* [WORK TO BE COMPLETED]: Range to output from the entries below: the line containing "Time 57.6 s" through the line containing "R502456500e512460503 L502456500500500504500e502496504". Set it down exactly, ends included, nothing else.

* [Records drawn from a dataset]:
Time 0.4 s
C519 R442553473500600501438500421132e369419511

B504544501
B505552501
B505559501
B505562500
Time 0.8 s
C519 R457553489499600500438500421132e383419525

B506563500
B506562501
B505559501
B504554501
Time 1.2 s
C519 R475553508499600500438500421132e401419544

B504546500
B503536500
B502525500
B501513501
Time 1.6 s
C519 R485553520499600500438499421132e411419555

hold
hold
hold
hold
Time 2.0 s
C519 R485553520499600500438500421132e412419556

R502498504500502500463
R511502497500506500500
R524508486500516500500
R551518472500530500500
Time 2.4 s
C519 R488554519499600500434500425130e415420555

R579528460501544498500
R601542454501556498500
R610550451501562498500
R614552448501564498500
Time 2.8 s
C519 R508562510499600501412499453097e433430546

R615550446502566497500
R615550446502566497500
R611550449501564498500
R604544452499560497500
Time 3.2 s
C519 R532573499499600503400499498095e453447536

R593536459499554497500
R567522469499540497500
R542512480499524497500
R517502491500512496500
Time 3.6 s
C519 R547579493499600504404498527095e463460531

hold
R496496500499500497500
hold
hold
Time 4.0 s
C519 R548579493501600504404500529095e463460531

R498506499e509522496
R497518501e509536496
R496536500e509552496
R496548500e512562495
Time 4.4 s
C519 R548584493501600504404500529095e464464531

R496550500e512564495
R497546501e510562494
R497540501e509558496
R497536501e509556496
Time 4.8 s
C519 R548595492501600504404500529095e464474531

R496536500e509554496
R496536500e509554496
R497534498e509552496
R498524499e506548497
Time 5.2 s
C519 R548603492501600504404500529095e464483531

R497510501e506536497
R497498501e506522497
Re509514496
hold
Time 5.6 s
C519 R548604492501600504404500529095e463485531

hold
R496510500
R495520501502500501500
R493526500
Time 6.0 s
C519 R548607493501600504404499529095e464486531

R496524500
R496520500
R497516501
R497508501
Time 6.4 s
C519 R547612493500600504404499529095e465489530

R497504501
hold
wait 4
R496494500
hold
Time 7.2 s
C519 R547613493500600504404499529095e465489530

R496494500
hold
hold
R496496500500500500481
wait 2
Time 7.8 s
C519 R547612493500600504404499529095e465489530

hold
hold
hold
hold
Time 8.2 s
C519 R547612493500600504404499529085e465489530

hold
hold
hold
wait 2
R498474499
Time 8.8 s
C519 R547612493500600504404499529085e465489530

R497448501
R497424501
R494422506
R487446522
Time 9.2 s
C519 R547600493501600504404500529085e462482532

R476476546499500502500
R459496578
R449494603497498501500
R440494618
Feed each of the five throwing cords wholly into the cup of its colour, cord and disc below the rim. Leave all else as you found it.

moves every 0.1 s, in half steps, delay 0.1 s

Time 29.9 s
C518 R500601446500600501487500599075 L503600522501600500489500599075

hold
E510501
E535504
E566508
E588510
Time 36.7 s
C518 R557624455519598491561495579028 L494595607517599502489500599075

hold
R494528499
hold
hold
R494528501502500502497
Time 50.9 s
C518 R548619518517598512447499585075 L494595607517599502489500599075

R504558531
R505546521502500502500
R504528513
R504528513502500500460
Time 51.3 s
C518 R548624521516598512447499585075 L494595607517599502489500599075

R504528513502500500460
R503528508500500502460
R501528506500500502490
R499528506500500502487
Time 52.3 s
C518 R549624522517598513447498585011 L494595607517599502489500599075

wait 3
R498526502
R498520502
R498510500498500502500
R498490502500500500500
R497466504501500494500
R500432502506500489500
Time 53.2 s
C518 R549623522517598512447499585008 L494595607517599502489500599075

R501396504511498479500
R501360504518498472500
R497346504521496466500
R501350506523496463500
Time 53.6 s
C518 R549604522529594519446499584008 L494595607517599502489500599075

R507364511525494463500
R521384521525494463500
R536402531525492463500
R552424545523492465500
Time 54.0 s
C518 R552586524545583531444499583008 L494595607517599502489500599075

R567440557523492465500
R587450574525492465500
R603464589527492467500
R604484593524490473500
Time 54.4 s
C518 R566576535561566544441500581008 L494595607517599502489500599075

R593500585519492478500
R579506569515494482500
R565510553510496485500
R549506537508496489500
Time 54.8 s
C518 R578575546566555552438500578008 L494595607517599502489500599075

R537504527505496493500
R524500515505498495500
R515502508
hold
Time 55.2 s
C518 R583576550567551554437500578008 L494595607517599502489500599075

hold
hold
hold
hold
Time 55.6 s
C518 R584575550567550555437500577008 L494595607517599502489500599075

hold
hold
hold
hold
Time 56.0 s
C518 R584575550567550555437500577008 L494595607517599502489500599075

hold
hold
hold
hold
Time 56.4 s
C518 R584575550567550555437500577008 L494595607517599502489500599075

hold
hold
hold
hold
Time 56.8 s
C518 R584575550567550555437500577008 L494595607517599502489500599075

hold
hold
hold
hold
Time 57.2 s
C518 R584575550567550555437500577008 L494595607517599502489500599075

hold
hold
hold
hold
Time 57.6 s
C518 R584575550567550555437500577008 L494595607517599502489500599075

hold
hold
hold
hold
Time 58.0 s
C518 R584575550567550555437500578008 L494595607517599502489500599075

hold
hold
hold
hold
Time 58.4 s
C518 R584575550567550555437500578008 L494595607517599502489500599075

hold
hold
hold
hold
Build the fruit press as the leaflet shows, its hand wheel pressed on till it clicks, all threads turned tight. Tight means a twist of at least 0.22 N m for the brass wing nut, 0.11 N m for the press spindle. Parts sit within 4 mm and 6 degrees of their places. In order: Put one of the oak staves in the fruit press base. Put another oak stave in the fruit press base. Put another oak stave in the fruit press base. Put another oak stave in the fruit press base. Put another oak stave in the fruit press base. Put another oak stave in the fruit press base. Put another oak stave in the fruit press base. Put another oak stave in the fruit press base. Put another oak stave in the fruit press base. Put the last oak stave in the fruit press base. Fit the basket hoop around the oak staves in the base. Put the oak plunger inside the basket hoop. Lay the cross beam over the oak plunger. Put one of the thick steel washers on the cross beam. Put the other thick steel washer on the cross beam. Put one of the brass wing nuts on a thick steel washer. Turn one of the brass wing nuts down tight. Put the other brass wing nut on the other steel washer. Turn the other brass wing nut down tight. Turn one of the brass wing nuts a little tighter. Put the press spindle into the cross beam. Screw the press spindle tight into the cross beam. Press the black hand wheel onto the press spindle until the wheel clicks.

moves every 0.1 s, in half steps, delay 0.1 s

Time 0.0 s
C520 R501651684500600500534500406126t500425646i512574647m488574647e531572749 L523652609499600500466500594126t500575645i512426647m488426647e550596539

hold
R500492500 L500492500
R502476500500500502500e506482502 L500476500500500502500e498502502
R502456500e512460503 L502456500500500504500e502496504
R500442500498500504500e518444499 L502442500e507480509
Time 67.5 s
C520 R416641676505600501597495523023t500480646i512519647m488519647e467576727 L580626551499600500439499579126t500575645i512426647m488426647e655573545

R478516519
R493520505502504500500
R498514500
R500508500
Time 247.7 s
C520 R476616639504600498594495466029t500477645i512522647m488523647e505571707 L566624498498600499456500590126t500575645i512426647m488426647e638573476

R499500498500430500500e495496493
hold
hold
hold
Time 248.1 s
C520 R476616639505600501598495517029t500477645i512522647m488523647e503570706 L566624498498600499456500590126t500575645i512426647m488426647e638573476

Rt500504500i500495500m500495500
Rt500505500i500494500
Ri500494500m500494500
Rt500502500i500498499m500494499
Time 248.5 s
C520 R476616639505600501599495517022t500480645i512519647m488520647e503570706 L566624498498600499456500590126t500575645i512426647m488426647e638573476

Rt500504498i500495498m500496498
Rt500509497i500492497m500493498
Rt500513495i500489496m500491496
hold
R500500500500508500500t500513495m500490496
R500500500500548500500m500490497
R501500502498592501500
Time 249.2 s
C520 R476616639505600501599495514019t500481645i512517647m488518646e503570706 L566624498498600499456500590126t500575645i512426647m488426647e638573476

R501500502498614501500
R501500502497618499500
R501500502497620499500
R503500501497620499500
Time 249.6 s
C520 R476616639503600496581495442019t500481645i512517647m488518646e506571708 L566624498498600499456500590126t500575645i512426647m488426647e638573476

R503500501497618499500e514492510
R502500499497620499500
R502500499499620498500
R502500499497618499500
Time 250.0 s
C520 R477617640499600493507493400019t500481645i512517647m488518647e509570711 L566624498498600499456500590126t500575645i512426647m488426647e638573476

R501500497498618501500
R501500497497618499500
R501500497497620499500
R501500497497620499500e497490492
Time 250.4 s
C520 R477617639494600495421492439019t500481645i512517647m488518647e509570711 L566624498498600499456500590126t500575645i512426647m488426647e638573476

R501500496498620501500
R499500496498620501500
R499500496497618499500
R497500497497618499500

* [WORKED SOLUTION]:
Time 57.6 s
C518 R584575550567550555437500577008 L494595607517599502489500599075

hold
hold
hold
hold
Time 58.0 s
C518 R584575550567550555437500578008 L494595607517599502489500599075

hold
hold
hold
hold
Time 58.4 s
C518 R584575550567550555437500578008 L494595607517599502489500599075

hold
hold
hold
hold
Build the fruit press as the leaflet shows, its hand wheel pressed on till it clicks, all threads turned tight. Tight means a twist of at least 0.22 N m for the brass wing nut, 0.11 N m for the press spindle. Parts sit within 4 mm and 6 degrees of their places. In order: Put one of the oak staves in the fruit press base. Put another oak stave in the fruit press base. Put another oak stave in the fruit press base. Put another oak stave in the fruit press base. Put another oak stave in the fruit press base. Put another oak stave in the fruit press base. Put another oak stave in the fruit press base. Put another oak stave in the fruit press base. Put another oak stave in the fruit press base. Put the last oak stave in the fruit press base. Fit the basket hoop around the oak staves in the base. Put the oak plunger inside the basket hoop. Lay the cross beam over the oak plunger. Put one of the thick steel washers on the cross beam. Put the other thick steel washer on the cross beam. Put one of the brass wing nuts on a thick steel washer. Turn one of the brass wing nuts down tight. Put the other brass wing nut on the other steel washer. Turn the other brass wing nut down tight. Turn one of the brass wing nuts a little tighter. Put the press spindle into the cross beam. Screw the press spindle tight into the cross beam. Press the black hand wheel onto the press spindle until the wheel clicks.

moves every 0.1 s, in half steps, delay 0.1 s

Time 0.0 s
C520 R501651684500600500534500406126t500425646i512574647m488574647e531572749 L523652609499600500466500594126t500575645i512426647m488426647e550596539

hold
R500492500 L500492500
R502476500500500502500e506482502 L500476500500500502500e498502502
R502456500e512460503 L502456500500500504500e502496504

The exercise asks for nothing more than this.